Penangkapan babi dan rusa yang kerap dilakukan masyarakat juga merusak sistem
rantai makanan para hewan di dalam hutan.
Apalagi, dalam
satu tahun setidaknya Harimau Sumatera membutuhkan 50 ekor babi sebagai
makanannya. Berkurangnya jumlah hewan yang menjadi target mangsanya, tentu
sangat mempengaruhi kelangsungan hidup mereka. Banyaknya peminat barang-barang
yang terbuat dari kulit Harimau asli pun menjadi salah satu ancaman yang sulit
dihindari sekalipun telah diatur dalam UU pasal 21 nomor 5 tahun 1990 poin (d)
yang berbunyi “setiap orang dilarang untuk memperniagakan, menyimpan atau
memiliki, kulit, tubuh atau bagian-bagian lain satwa yang dilindungi atau
barang-barang yang dibuat dari bagian-bagian satwa tersebut atau
mengeluarkannya dari suatu tempat di Indonesia ke tempat lain di dalam atau di
luar Indonesia”.
Bagi yang
melanggar hukum ini dijatuhi sanksi pidana maksimal 5 tahun kurungan dan
maksimum denda sebesar Rp. 100 juta. Sayangnya, hingga kini ketegasan hukum
yang telah disahkan ini tetap tidak mampu menghentikan perburuan terhadap
Harimau Sumatera di Pulau Sumatera.
Berdasarkan tradisi yang masih diyakini masyarakat di Kerinci, Jambi,
hingga saat ini, Harimau Sumatera merupakan sahabat nenek moyang mereka.
Harimau Sumatera sendiri dianggap sebagai ‘Hewan yang dikeramatkan’ bagi
mereka. Hendaknya tradisi seperti ini mampu membantu agar mamalia langka ini
tetap lestari. Hampir semua desa dalam wilayah Kerinci, memiliki
cerita unik tentang hubungan manusia dengan si raja hutan.
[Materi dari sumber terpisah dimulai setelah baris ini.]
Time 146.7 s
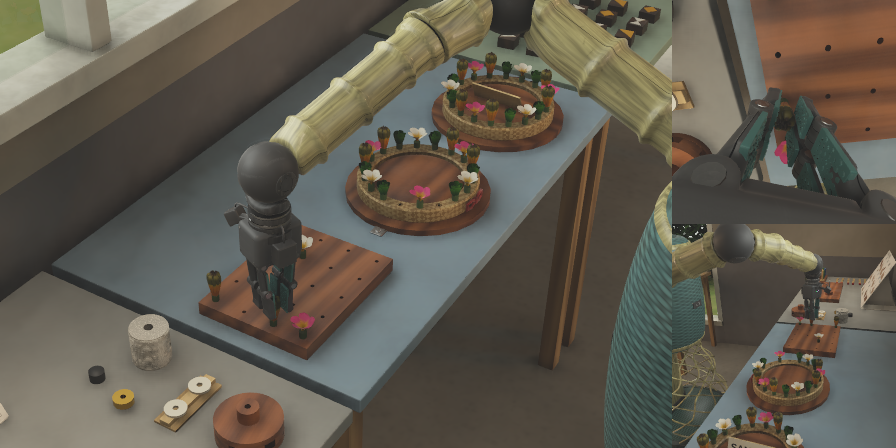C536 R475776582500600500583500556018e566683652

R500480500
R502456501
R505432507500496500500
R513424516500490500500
Harimau dianggap
memiliki kekuatan sakti, yang suatu saat bisa dimintai pertolongan.
Kepercayaan
yang dianut oleh masyarakat Kerinci tentang harimau merupakan warisan dari
nenek moyang mereka yang konon telah berperan serta dalam melestarikan hutan di
wilayah Kerinci yang merupakan habitat asli dari harimau Sumatra.
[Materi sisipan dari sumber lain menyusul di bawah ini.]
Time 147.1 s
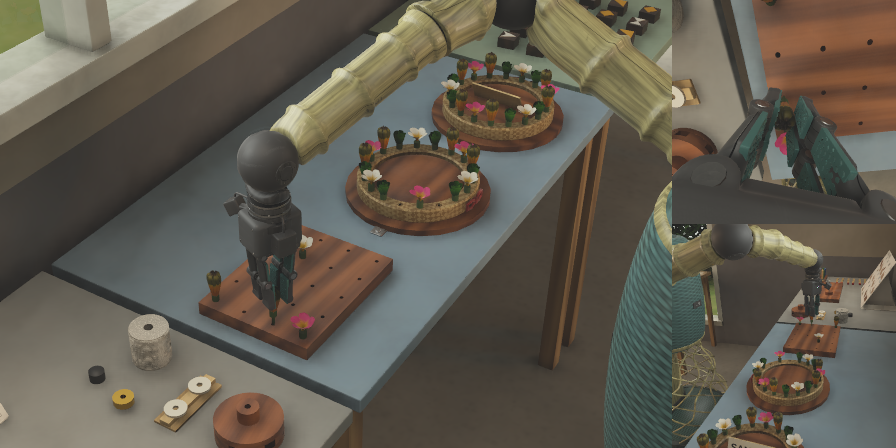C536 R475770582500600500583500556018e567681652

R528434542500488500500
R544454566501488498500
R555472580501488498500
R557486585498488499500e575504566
Ulah oknum yang tidak bertanggung jawab melakukan
perburuan dan pembunuhan satwa dikawasan TNKS yang dapat memyebabkan terancam
punahnya populasi harimau Sumatera secara tidak langsung dapat mengancam kelestarian
hutan. Sangat diperlukan kesadaran masyarakat untuk menjaga kelestarian satwa
dan hutan yang merupakan bagian unsur keseimbangan alam, peran masyarakat yang
juga harus terlibat langsung dalam upaya mencegah dan memelihara lingkungan alam
dimana mereka menjalani kehidupan bermasyarakat.